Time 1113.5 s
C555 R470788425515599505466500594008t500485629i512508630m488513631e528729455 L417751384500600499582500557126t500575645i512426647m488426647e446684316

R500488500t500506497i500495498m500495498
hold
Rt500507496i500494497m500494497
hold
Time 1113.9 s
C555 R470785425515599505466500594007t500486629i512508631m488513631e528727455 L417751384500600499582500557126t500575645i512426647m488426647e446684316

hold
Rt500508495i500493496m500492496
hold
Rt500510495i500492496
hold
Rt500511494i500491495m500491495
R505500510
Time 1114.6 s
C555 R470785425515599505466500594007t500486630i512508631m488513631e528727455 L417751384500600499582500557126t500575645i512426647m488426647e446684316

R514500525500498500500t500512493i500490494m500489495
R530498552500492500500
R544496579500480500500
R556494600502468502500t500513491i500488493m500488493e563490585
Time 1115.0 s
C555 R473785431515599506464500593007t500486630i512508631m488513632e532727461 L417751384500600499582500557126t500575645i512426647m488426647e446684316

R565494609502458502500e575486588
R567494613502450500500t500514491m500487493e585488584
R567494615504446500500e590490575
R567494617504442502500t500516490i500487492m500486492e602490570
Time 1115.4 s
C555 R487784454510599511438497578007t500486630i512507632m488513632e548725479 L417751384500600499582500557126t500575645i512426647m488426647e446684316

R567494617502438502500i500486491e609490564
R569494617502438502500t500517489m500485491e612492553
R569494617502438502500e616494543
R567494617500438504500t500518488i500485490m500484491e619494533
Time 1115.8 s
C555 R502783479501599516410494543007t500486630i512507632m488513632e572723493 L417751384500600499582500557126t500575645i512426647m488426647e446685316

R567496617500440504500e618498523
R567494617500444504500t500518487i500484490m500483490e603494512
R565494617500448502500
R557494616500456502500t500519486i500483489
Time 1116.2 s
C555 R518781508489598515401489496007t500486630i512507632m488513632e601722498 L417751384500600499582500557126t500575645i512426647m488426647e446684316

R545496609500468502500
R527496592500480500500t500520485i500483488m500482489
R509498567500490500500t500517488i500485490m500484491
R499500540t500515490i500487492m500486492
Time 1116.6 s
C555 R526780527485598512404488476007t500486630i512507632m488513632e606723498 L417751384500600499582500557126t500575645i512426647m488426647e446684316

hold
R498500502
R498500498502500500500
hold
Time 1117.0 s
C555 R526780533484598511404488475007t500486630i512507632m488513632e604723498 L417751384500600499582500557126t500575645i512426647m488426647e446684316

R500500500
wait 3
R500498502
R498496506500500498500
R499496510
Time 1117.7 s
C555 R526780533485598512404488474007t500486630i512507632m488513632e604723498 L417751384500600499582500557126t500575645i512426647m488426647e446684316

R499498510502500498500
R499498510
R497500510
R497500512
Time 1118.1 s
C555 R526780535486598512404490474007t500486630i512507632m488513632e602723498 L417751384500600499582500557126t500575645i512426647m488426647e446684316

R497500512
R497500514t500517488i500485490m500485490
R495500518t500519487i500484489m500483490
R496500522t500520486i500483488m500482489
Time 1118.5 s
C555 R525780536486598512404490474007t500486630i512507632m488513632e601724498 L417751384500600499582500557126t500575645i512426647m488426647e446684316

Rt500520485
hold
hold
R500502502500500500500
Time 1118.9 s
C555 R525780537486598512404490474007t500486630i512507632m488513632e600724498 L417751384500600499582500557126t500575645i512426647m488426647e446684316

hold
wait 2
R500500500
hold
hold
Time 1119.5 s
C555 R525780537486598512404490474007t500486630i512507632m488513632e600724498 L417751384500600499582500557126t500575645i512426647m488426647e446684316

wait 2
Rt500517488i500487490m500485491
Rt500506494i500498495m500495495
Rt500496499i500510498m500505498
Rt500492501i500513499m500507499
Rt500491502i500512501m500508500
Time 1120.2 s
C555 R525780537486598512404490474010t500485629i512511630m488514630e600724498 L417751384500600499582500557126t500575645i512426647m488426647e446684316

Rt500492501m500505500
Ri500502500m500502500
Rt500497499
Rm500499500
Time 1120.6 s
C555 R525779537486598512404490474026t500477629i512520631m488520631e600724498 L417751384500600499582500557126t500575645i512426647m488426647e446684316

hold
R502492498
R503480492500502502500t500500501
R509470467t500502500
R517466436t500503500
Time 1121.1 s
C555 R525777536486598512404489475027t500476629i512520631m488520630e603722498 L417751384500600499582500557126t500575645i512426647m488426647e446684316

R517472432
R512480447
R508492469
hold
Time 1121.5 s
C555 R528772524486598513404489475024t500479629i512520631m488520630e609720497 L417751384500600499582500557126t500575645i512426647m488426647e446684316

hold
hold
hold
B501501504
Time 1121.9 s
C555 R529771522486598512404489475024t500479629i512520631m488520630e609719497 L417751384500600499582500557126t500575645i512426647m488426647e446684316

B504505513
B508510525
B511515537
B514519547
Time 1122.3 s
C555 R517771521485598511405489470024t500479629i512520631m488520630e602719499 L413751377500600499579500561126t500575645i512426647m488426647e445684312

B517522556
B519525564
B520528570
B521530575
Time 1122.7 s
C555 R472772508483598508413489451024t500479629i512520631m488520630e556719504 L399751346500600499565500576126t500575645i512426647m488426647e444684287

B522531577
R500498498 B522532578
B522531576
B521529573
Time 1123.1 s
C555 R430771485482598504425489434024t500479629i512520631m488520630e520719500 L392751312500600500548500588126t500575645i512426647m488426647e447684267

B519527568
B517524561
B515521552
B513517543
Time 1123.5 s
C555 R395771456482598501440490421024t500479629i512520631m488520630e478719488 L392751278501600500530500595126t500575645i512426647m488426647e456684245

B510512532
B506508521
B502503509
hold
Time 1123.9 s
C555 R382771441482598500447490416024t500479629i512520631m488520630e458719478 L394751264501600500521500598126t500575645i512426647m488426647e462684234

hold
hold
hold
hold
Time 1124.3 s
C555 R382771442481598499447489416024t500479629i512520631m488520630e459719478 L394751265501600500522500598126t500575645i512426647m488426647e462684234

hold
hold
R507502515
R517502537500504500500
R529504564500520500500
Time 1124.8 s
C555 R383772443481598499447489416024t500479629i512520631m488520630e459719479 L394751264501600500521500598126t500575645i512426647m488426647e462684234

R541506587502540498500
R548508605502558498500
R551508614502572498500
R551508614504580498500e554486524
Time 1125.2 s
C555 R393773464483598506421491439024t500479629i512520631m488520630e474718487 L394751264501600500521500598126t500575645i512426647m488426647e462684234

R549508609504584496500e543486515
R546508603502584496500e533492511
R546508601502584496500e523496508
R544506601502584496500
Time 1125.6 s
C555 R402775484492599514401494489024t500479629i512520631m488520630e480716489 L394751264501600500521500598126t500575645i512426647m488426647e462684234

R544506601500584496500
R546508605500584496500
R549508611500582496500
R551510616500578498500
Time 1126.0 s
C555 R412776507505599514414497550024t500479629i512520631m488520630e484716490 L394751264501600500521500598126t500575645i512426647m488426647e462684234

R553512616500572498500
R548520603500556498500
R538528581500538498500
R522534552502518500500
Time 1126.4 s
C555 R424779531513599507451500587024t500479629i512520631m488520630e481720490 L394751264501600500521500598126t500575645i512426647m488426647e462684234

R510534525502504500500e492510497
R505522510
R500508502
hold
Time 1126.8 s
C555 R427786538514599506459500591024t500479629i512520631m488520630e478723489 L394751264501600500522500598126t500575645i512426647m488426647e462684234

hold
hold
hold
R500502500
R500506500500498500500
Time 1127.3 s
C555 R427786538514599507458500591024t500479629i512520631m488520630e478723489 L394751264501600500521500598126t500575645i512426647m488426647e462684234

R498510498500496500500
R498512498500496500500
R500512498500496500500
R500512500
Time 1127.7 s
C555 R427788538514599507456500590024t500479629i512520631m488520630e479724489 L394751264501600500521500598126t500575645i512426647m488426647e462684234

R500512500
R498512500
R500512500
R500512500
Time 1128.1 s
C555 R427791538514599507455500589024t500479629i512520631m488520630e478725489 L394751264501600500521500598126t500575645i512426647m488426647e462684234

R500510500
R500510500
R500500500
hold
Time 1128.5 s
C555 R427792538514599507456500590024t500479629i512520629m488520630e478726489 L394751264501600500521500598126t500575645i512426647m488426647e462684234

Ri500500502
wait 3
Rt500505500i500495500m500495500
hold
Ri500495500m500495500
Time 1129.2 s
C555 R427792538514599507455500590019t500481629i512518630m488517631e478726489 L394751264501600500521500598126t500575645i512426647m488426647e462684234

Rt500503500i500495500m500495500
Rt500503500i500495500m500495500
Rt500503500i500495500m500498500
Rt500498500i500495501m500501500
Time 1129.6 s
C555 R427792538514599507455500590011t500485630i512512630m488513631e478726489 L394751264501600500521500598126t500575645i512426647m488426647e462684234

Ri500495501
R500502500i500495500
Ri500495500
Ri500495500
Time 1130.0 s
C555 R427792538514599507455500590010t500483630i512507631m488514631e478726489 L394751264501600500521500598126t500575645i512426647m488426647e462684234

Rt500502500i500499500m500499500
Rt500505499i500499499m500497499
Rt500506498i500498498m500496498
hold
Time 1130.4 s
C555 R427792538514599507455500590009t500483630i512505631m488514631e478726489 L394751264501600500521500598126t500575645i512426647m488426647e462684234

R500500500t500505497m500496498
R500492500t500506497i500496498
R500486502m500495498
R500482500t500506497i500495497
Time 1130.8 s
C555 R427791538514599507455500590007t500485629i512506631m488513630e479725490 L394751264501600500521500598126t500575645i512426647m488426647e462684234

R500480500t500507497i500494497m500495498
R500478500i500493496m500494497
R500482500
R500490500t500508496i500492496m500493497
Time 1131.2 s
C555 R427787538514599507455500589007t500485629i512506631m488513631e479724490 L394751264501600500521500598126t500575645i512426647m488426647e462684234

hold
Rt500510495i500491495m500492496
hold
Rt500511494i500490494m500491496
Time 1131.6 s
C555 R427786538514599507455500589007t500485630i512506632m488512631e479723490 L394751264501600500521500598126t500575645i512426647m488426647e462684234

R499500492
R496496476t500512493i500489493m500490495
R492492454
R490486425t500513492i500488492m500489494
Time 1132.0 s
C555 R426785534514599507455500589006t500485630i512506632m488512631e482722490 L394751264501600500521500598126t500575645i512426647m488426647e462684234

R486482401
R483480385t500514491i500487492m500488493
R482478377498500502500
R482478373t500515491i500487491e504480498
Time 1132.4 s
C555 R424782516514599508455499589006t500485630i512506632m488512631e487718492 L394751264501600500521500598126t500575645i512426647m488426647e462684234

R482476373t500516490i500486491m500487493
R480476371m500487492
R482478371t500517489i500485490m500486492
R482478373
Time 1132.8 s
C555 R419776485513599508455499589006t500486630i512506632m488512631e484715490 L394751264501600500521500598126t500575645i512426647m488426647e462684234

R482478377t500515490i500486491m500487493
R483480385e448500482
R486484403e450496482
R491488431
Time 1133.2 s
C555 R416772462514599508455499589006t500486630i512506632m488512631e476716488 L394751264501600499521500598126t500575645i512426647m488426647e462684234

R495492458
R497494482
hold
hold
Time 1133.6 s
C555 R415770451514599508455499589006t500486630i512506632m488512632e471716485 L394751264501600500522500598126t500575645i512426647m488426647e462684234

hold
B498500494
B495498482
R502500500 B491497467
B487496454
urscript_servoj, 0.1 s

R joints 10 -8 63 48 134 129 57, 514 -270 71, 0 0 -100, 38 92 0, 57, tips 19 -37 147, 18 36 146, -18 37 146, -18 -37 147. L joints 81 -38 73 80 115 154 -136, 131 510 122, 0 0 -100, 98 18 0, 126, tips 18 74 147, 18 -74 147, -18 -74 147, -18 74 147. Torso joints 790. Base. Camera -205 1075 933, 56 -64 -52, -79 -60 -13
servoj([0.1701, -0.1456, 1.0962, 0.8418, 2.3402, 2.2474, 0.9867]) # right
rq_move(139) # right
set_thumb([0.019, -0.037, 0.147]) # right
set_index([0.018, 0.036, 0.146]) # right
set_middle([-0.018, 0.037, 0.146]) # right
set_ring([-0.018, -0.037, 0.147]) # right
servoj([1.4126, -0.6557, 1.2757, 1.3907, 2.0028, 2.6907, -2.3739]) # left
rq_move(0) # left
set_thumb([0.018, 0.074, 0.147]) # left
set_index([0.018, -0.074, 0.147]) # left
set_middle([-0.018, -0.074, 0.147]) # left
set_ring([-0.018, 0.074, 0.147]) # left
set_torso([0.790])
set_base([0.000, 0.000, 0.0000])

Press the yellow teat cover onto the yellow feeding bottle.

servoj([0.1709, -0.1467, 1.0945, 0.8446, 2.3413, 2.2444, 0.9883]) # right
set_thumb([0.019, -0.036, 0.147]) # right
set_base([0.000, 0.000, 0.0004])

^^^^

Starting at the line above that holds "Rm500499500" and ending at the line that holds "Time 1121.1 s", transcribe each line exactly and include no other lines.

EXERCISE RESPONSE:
Rm500499500
Time 1120.6 s
C555 R525779537486598512404490474026t500477629i512520631m488520631e600724498 L417751384500600499582500557126t500575645i512426647m488426647e446684316

hold
R502492498
R503480492500502502500t500500501
R509470467t500502500
R517466436t500503500
Time 1121.1 s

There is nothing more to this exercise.